Model starts with some initial values rejected

Hi
My model does a bunch of
Rejecting initial value:
Log probability evaluates to log(0), i.e. negative infinity.
Stan can’t start sampling from this initial value.

And then it starts. But I would like to know what is triggering those rejections. I saw old posts where it says that the new (2.16) stan should report the line, but it’s not the case: I’m using rstan 2.16.2, and I’ve tried with one chain, but I don’t get any info. Do you have any tips on how to debug this?
(I’m a having a lot of troubles with chains getting stuck with a fairly complex model (the hierarchical version of the one I posted here.

Stan, by default, initializes every unconstrained parameter value as a random uniform value in (-2, 2).

That message that you see, “Rejecting initial value: Log probability evaluates to log(0)”, means that evaluating the log probability, aka the model block, evaluates to -Inf with those parameter values.
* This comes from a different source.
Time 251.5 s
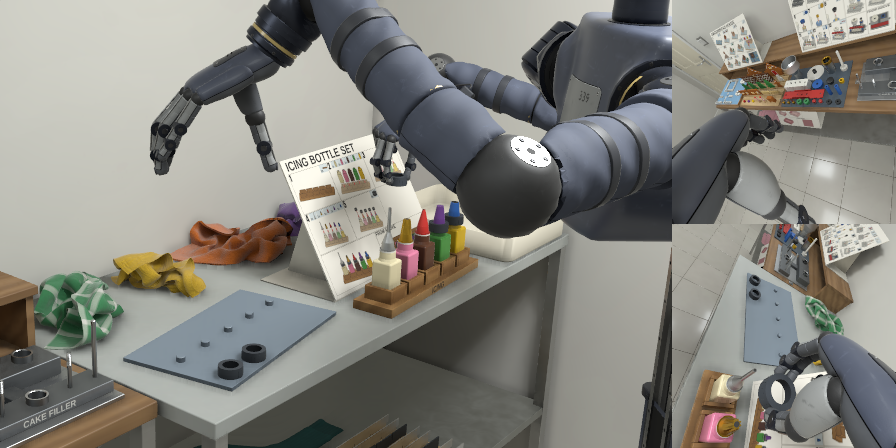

Stan then restarts multiple times to see if it can start sampling.

The common mistake is to set up the model with parts of the constrained parameter space with no support (i.e. probability 0 or log probability -inf).

My custom made pdf has inside some lcdfs that are very prone to over/underflow, I took care to avoid NaNs, but the pdf is actually -Inf for some combinations of parameters. I guess that that’s making my target -Inf at initialization and that’s why I get this messages. Could that be?

If this is it, I have no way to calculate the exact negative value of the pdf, so I’ll live with that…

Yes, that could be it. You could start with a tighter initialization radius, but that might not actually help.

This can cause serious problems for HMC if those regions are anywhere near things you care about or if the probability mass of the missing region depends on parameters (because then you’d need the normalization term).

Sorry, what do you mean by depends on parameters?

For instance, if you truncate normal(mu, sigma) at lower = 2 and mu is a parameter, then how much probability mass is missing (i.e., below 2) depends on mu.